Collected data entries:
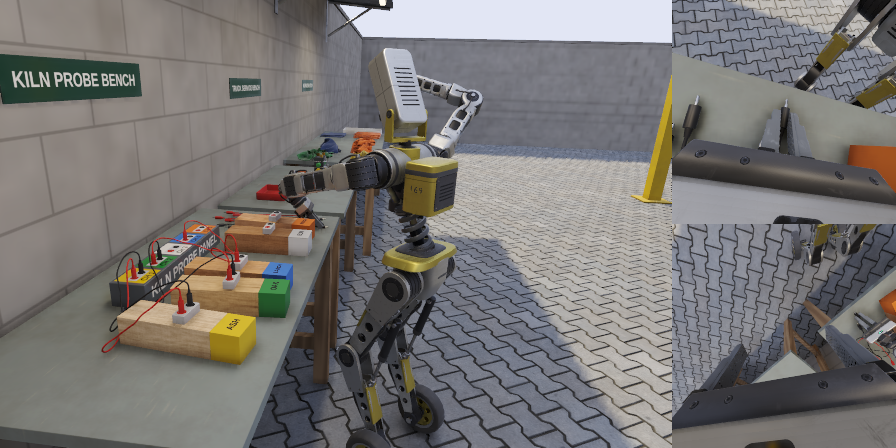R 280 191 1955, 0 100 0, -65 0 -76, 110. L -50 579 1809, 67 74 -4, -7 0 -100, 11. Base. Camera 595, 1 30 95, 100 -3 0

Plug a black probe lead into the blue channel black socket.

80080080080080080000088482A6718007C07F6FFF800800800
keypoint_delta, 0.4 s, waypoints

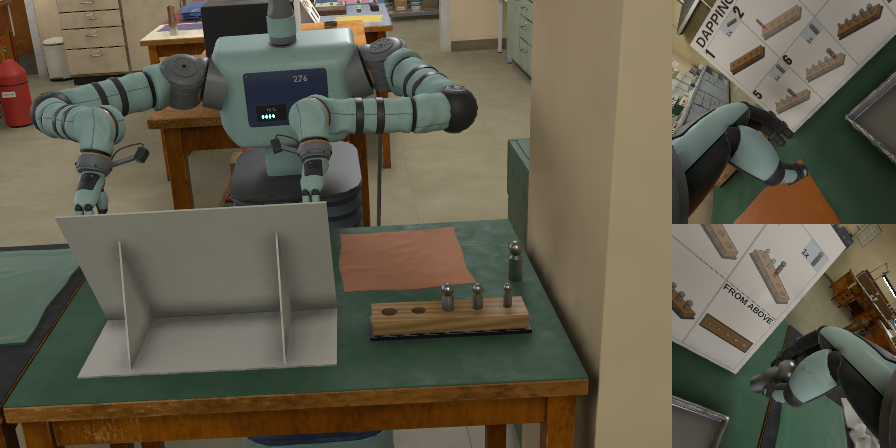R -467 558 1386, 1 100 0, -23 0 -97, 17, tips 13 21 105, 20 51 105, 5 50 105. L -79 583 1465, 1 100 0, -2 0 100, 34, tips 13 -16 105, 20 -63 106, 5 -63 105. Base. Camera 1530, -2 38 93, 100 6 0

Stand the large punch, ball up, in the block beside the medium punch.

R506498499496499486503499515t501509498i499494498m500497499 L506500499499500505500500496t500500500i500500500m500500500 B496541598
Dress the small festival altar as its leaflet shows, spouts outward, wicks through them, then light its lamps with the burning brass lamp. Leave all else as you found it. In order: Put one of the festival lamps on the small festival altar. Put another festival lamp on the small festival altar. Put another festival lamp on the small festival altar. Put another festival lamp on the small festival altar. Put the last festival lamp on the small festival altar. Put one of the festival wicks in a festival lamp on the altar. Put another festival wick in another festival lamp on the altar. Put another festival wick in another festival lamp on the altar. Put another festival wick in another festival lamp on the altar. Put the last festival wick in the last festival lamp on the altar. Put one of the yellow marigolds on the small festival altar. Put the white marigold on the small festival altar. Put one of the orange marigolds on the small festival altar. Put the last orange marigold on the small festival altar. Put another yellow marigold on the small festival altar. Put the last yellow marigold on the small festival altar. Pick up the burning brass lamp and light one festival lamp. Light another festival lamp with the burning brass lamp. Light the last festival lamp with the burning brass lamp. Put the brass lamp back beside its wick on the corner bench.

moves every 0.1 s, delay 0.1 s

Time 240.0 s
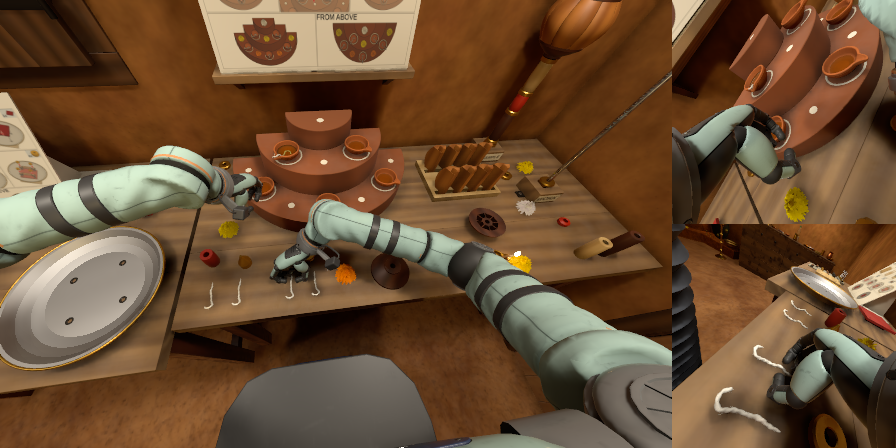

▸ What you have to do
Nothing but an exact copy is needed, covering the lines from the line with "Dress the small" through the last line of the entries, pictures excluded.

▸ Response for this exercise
Dress the small festival altar as its leaflet shows, spouts outward, wicks through them, then light its lamps with the burning brass lamp. Leave all else as you found it. In order: Put one of the festival lamps on the small festival altar. Put another festival lamp on the small festival altar. Put another festival lamp on the small festival altar. Put another festival lamp on the small festival altar. Put the last festival lamp on the small festival altar. Put one of the festival wicks in a festival lamp on the altar. Put another festival wick in another festival lamp on the altar. Put another festival wick in another festival lamp on the altar. Put another festival wick in another festival lamp on the altar. Put the last festival wick in the last festival lamp on the altar. Put one of the yellow marigolds on the small festival altar. Put the white marigold on the small festival altar. Put one of the orange marigolds on the small festival altar. Put the last orange marigold on the small festival altar. Put another yellow marigold on the small festival altar. Put the last yellow marigold on the small festival altar. Pick up the burning brass lamp and light one festival lamp. Light another festival lamp with the burning brass lamp. Light the last festival lamp with the burning brass lamp. Put the brass lamp back beside its wick on the corner bench.

moves every 0.1 s, delay 0.1 s

Time 240.0 s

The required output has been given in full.